In 2008, an LGM‐Lippmann 4‐Punkt light hp resistivity‐meter using the Wenner‐Alfa configuration was used. During all other campaigns a GeoTom‐2D system (Geolog2000) with multicore cables has been used applying both the Wenner and the Schlumberger arrays.26 Saltwater was sometimes used at the electrodes to improve electrical contact. ERT data analyses were carried out in RES2DINV concatenating both array results (in the case of good‐quality concatenated Wenner and Schlumberger data with a root mean square [RMS] error < 10) or by using only the Wenner data alone (in the case of poor quality Schlumberger data). The apparent resistivity data were inverted using robust inversion modeling. Bad datum points were removed before the inversion. The number of iterations was stopped when the change in the RMS error between two iterations was small.29

Granitic rocks are characterized by resistivity values mostly around 5 k Ohm.m.30 Gneiss is in the range of 0.1–1 kΩ.m.26 Resistivity values for frozen material can vary over a wide range from several kΩ.m to even millions of Ω.m (see26 and references therein). The resistivity value range 10–100 kΩ.m was considered as permafrost in the area of interest. The lower boundary is a rough estimate for permafrost existence. Values <10 kΩ.m were considered as bedrock and finer‐grained sediments with variable soil water content. The upper boundary follows previous suggestions27, 28 based on experiences at the rooting zone of a rock glacier at profile R‐ERT7. Higher values are regarded as coarse‐grained and mainly dry sediments with open voids and hence high porosity. However, permafrost cannot be excluded at values <10 and >100 kΩ.m.

4. RESULTS

4.1. Modeled spatial permafrost distribution

Permafrost distribution according to the APIM approach2 reveals low to medium probabilities of permafrost occurrence in the study area. The lowest area potentially underlain by permafrost according to this approach is about 2,000 m a.s.l. at a north‐facing slope in the Schöneben cirque. The lower limit of low‐to‐medium probable permafrost at north‐facing slopes was slightly higher at the Reichart cique (2,110 m a.s.l.) and the Geierhaupt area.

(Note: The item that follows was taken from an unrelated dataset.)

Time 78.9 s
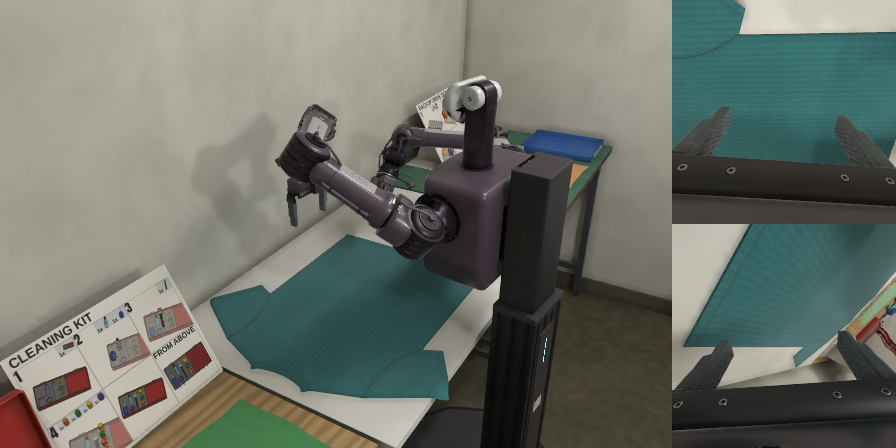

On east‐ and south‐facing slopes this lower limit was about 2,400 m a.s.l., whereas on west‐facing slopes it was at about 2,300 m a.s.l. Permafrost distribution according to empirical relationships11 revealed potential sporadic permafrost for slightly larger areas compared to APIM with a mean lower limit of about 2,200 m a.s.l. Potential discontinuous permafrost is restricted to very small areas at highest elevations apart from north‐facing slopes, where discontinuous permafrost might exist as low as 2,270 m a.s.l. Importantly, all cirques with their rock glaciers were always modeled as permafrost free (Figures 1 and 3).

Figure 3.

Maps of subareas of the Hochreichart area with location of monitoring sites (Tables 2), spatial extent of modeled permafrost distribution, late‐lying seasonal snow patches (July conditions), and results of nine different BTS campaigns between 2004 and 2012 (for details see Table 1). Modeled permafrost distribution are based on the literature2, 11 [Colour figure can be viewed at http://wileyonlinelibrary.com]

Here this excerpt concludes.